Is there a current way to specify that an instruction or function call cannot be duplicated and thus any optimizations that might want to duplicate this instruction would fail?

The problem deals with barrier in OpenCL 1.0. One of the conditions of using barrier is that if a barrier exists inside of control flow, every thread in a work-group must execute the barrier instruction(6.11.9).

However, in this simple CL code:
#pragma OPENCL EXTENSION cl_khr_local_int32_base_atomics: enable

#pragma OPENCL EXTENSION cl_khr_global_int32_base_atomics: enable

__kernel void

KMeansMapReduceAtomic(const int num_attributes,

const int num_objects,

__global int* delta_d

)

{

__local int clusterCount[256];

__local int sTemp[1]; // amd opencl needed this to be an array

const unsigned int point_id = get_local_id(0);

int index = 0;

int i, addr;

int xx = get_local_id(0);

clusterCount[xx] = 0;

if(get_local_id(0) == 0){

sTemp[0] = 0; //sTemp is for prefix sum

}

barrier(CLK_LOCAL_MEM_FENCE);

int idWithinCluster = 300; // anthing other then zero

if (point_id < num_objects) {

idWithinCluster = atom_add(&clusterCount

[index],1);

}

barrier(CLK_LOCAL_MEM_FENCE);

int numMembers = 2;

if(idWithinCluster == 0) {

clusterCount[index] = atom_add(&sTemp[0], numMembers);//This holds the prefix offset

}

delta_d[xx] = clusterCount[index];

}

produces bitcode file which has 3 barriers.

The problem is now that the second if/barrier pair:

if (point_id < num_objects) {

idWithinCluster = atom_add(&clusterCount

[index],1);

}

barrier(CLK_LOCAL_MEM_FENCE);

is transformed into flow control equivalent to :

if (point_id >= num_objects) {

barrier(CLK_LOCAL_MEM_FENCE);

} else {

idWithinCluster = atom_add(&clusterCount

[index],1);

barrier(CLK_LOCAL_MEM_FENCE);

}

which violates opencl, which can cause undefined behavior on the underlying hardware, as each barrier is unique.

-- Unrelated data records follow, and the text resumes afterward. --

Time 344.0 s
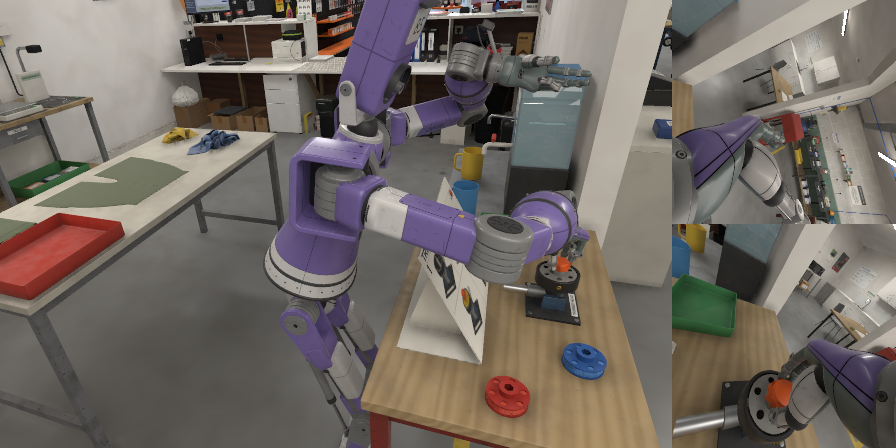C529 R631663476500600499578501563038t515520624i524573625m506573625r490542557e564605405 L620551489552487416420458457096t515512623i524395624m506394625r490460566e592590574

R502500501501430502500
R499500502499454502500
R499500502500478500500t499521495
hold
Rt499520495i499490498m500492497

So we want to disable all optimizations around barrier instructions, but not in other cases when no barrier instruction exists. One way to do this is to mark an instruction as not being copyable, but is there a method of doing this in LLVM?

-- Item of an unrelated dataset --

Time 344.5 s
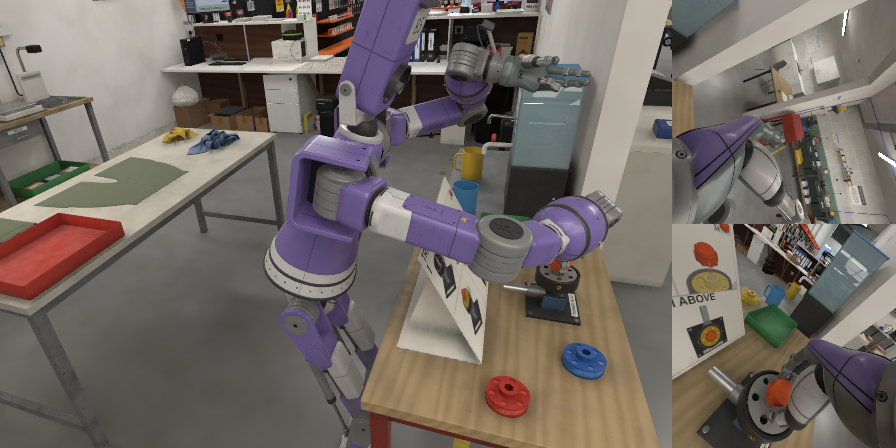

Also, this barrier does not map to llvm.barrier because llvm.barrier only seems to worry about memory operations and not synchronization between threads.

Thanks for any help,

Micah

If I may -an unrelated question perhaps- can clang in trunk compile
this CL program with the 2 OPENCL EXTENSION and keyword __kernel?

thanks
shrey

Is there a current way to specify that an instruction or function call
cannot be duplicated and thus any optimizations that might want to duplicate
this instruction would fail?

No. Anything can be duplicated. That could change, but you would
need to make a strong case for why other solutions won't work.

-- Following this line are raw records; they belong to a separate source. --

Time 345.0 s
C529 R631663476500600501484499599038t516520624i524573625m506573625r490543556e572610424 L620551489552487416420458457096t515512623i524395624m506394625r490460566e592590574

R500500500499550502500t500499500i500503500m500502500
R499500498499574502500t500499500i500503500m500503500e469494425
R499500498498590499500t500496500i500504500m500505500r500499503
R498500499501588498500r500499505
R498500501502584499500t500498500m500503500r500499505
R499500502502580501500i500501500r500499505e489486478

which violates opencl, which can cause undefined behavior on the underlying
hardware, as each barrier is unique.

If you need to maintain uniqueness, there are other ways to do that
without preventing the global from being duplicated. For example, you
could associate each barrier with a unique global by making the
intrinsic take it as a parameter.

-Eli

[Villmow, Micah] Well the problem is that the function in question
cannot get duplicated because it has side-effects that duplicating
causes undefined behavior on vector hardware. Also, moving the
instruction inside of flow control when it is originally outside of flow
control produces undefined behavior. There currently is no way to
specify this in LLVM that I know of. We've tried lowering it to an
intrinsic and setting MayWriteMem and this does not solve the problem.
After looking at the llvm IR, there is no equivalent method of
representing an instruction that is an execution barrier(not a memory
barrier, which llvm.barrier.[ss|ll|ls|sl] is). If you have any idea's,
we would be willing to give them a try.

On the unique barrier issue, even if the barrier is given a unique
global identifier, it is the function duplication that causes the
problem. A unique global identifier lets us identify that invalid
optimizations have occurred, but it does not guarantee correctness since
the barrier function is unique per function call. So any sort of
duplication is invalid.
Micah

From: Eli Friedman [mailto:eli.friedman@gmail.com]
Sent: Wednesday, October 07, 2009 5:50 PM
To: Villmow, Micah
Cc: LLVM Developers Mailing List
Subject: Re: [LLVMdev] Instructions that cannot be duplicated

> Is there a current way to specify that an instruction or function
call
> cannot be duplicated and thus any optimizations that might want to
duplicate
> this instruction would fail?

No. Anything can be duplicated. That could change, but you would
need to make a strong case for why other solutions won't work.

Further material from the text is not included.